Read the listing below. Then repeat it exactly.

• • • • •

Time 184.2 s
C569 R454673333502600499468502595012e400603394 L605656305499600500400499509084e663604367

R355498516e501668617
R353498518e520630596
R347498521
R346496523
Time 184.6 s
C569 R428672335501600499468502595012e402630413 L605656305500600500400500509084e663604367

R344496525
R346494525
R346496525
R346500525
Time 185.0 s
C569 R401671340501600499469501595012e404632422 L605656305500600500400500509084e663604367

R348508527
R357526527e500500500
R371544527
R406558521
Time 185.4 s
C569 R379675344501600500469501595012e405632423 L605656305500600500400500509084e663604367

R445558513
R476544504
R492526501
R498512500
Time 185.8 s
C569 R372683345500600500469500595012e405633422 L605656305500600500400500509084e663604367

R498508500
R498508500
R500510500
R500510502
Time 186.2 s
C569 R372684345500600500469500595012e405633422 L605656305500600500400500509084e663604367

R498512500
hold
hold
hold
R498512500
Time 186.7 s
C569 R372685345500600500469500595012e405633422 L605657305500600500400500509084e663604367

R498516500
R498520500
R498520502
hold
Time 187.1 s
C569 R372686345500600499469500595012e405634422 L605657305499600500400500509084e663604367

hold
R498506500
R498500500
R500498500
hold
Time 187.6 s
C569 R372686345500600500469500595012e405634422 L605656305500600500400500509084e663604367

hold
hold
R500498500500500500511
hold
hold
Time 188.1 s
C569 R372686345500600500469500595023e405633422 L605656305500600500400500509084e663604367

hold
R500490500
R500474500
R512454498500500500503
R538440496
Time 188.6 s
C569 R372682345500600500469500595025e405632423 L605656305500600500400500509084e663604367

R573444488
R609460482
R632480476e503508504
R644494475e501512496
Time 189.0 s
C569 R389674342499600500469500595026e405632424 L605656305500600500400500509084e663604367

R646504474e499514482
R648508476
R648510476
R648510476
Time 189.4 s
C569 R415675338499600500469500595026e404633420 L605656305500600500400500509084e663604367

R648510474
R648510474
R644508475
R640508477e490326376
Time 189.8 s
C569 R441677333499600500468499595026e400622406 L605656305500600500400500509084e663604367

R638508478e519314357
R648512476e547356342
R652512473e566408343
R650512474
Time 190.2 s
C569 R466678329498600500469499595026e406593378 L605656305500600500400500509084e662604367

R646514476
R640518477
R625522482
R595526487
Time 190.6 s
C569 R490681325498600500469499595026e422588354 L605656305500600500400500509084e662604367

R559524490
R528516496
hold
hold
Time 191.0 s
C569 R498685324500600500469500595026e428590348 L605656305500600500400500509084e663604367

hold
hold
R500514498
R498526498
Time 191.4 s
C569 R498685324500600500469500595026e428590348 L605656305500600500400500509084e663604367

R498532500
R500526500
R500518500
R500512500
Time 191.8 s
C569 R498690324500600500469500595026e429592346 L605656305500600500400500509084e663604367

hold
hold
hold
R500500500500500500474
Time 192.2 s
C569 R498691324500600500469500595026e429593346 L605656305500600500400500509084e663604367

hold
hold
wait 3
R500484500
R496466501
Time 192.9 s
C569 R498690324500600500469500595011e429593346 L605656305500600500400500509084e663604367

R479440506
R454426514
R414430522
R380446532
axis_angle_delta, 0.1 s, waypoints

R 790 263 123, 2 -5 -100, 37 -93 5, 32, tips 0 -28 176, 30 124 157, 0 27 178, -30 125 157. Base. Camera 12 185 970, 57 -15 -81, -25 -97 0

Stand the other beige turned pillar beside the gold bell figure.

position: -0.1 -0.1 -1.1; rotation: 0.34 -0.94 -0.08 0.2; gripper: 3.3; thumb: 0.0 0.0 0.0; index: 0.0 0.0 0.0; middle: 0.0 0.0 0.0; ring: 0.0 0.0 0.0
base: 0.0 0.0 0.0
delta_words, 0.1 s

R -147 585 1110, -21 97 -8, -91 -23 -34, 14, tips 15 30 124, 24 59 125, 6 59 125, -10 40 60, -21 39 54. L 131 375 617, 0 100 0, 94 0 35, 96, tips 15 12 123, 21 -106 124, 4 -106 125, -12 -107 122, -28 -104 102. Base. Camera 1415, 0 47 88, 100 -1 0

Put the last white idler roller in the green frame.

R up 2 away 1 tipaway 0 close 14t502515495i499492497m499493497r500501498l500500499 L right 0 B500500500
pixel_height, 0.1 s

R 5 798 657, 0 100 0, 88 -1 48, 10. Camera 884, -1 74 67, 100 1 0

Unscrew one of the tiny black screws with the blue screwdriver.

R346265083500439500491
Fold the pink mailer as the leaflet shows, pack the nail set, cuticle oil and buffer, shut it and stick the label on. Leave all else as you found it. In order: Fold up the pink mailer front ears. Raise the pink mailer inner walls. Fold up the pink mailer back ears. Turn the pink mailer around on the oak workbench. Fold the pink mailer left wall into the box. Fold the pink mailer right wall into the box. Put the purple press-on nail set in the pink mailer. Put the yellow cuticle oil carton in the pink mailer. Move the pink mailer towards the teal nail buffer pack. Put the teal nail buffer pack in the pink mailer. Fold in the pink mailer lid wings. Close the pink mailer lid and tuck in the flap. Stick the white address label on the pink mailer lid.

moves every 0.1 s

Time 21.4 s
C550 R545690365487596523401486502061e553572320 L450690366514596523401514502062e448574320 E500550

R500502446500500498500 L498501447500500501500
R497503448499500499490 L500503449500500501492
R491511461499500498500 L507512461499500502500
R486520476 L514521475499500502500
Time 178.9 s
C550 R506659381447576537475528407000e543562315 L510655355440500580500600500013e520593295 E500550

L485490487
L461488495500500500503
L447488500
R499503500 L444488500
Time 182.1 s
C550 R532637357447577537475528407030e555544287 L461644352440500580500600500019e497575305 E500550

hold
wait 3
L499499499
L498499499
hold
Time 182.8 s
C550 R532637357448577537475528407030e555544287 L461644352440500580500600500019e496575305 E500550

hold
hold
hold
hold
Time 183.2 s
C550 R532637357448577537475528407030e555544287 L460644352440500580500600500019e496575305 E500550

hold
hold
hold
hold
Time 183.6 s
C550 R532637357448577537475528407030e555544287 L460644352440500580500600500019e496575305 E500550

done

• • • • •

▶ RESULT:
Time 184.2 s
C569 R454673333502600499468502595012e400603394 L605656305499600500400499509084e663604367

R355498516e501668617
R353498518e520630596
R347498521
R346496523
Time 184.6 s
C569 R428672335501600499468502595012e402630413 L605656305500600500400500509084e663604367

R344496525
R346494525
R346496525
R346500525
Time 185.0 s
C569 R401671340501600499469501595012e404632422 L605656305500600500400500509084e663604367

R348508527
R357526527e500500500
R371544527
R406558521
Time 185.4 s
C569 R379675344501600500469501595012e405632423 L605656305500600500400500509084e663604367

R445558513
R476544504
R492526501
R498512500
Time 185.8 s
C569 R372683345500600500469500595012e405633422 L605656305500600500400500509084e663604367

R498508500
R498508500
R500510500
R500510502
Time 186.2 s
C569 R372684345500600500469500595012e405633422 L605656305500600500400500509084e663604367

R498512500
hold
hold
hold
R498512500
Time 186.7 s
C569 R372685345500600500469500595012e405633422 L605657305500600500400500509084e663604367

R498516500
R498520500
R498520502
hold
Time 187.1 s
C569 R372686345500600499469500595012e405634422 L605657305499600500400500509084e663604367

hold
R498506500
R498500500
R500498500
hold
Time 187.6 s
C569 R372686345500600500469500595012e405634422 L605656305500600500400500509084e663604367

hold
hold
R500498500500500500511
hold
hold
Time 188.1 s
C569 R372686345500600500469500595023e405633422 L605656305500600500400500509084e663604367

hold
R500490500
R500474500
R512454498500500500503
R538440496
Time 188.6 s
C569 R372682345500600500469500595025e405632423 L605656305500600500400500509084e663604367

R573444488
R609460482
R632480476e503508504
R644494475e501512496
Time 189.0 s
C569 R389674342499600500469500595026e405632424 L605656305500600500400500509084e663604367

R646504474e499514482
R648508476
R648510476
R648510476
Time 189.4 s
C569 R415675338499600500469500595026e404633420 L605656305500600500400500509084e663604367

R648510474
R648510474
R644508475
R640508477e490326376
Time 189.8 s
C569 R441677333499600500468499595026e400622406 L605656305500600500400500509084e663604367

R638508478e519314357
R648512476e547356342
R652512473e566408343
R650512474
Time 190.2 s
C569 R466678329498600500469499595026e406593378 L605656305500600500400500509084e662604367

R646514476
R640518477
R625522482
R595526487
Time 190.6 s
C569 R490681325498600500469499595026e422588354 L605656305500600500400500509084e662604367

R559524490
R528516496
hold
hold
Time 191.0 s
C569 R498685324500600500469500595026e428590348 L605656305500600500400500509084e663604367

hold
hold
R500514498
R498526498
Time 191.4 s
C569 R498685324500600500469500595026e428590348 L605656305500600500400500509084e663604367

R498532500
R500526500
R500518500
R500512500
Time 191.8 s
C569 R498690324500600500469500595026e429592346 L605656305500600500400500509084e663604367

hold
hold
hold
R500500500500500500474
Time 192.2 s
C569 R498691324500600500469500595026e429593346 L605656305500600500400500509084e663604367

hold
hold
wait 3
R500484500
R496466501
Time 192.9 s
C569 R498690324500600500469500595011e429593346 L605656305500600500400500509084e663604367

R479440506
R454426514
R414430522
R380446532
axis_angle_delta, 0.1 s, waypoints

R 790 263 123, 2 -5 -100, 37 -93 5, 32, tips 0 -28 176, 30 124 157, 0 27 178, -30 125 157. Base. Camera 12 185 970, 57 -15 -81, -25 -97 0

Stand the other beige turned pillar beside the gold bell figure.

position: -0.1 -0.1 -1.1; rotation: 0.34 -0.94 -0.08 0.2; gripper: 3.3; thumb: 0.0 0.0 0.0; index: 0.0 0.0 0.0; middle: 0.0 0.0 0.0; ring: 0.0 0.0 0.0
base: 0.0 0.0 0.0
delta_words, 0.1 s

R -147 585 1110, -21 97 -8, -91 -23 -34, 14, tips 15 30 124, 24 59 125, 6 59 125, -10 40 60, -21 39 54. L 131 375 617, 0 100 0, 94 0 35, 96, tips 15 12 123, 21 -106 124, 4 -106 125, -12 -107 122, -28 -104 102. Base. Camera 1415, 0 47 88, 100 -1 0

Put the last white idler roller in the green frame.

R up 2 away 1 tipaway 0 close 14t502515495i499492497m499493497r500501498l500500499 L right 0 B500500500
pixel_height, 0.1 s

R 5 798 657, 0 100 0, 88 -1 48, 10. Camera 884, -1 74 67, 100 1 0

Unscrew one of the tiny black screws with the blue screwdriver.

R346265083500439500491
Fold the pink mailer as the leaflet shows, pack the nail set, cuticle oil and buffer, shut it and stick the label on. Leave all else as you found it. In order: Fold up the pink mailer front ears. Raise the pink mailer inner walls. Fold up the pink mailer back ears. Turn the pink mailer around on the oak workbench. Fold the pink mailer left wall into the box. Fold the pink mailer right wall into the box. Put the purple press-on nail set in the pink mailer. Put the yellow cuticle oil carton in the pink mailer. Move the pink mailer towards the teal nail buffer pack. Put the teal nail buffer pack in the pink mailer. Fold in the pink mailer lid wings. Close the pink mailer lid and tuck in the flap. Stick the white address label on the pink mailer lid.

moves every 0.1 s

Time 21.4 s
C550 R545690365487596523401486502061e553572320 L450690366514596523401514502062e448574320 E500550

R500502446500500498500 L498501447500500501500
R497503448499500499490 L500503449500500501492
R491511461499500498500 L507512461499500502500
R486520476 L514521475499500502500
Time 178.9 s
C550 R506659381447576537475528407000e543562315 L510655355440500580500600500013e520593295 E500550

L485490487
L461488495500500500503
L447488500
R499503500 L444488500
Time 182.1 s
C550 R532637357447577537475528407030e555544287 L461644352440500580500600500019e497575305 E500550

hold
wait 3
L499499499
L498499499
hold
Time 182.8 s
C550 R532637357448577537475528407030e555544287 L461644352440500580500600500019e496575305 E500550

hold
hold
hold
hold
Time 183.2 s
C550 R532637357448577537475528407030e555544287 L460644352440500580500600500019e496575305 E500550

hold
hold
hold
hold
Time 183.6 s
C550 R532637357448577537475528407030e555544287 L460644352440500580500600500019e496575305 E500550

done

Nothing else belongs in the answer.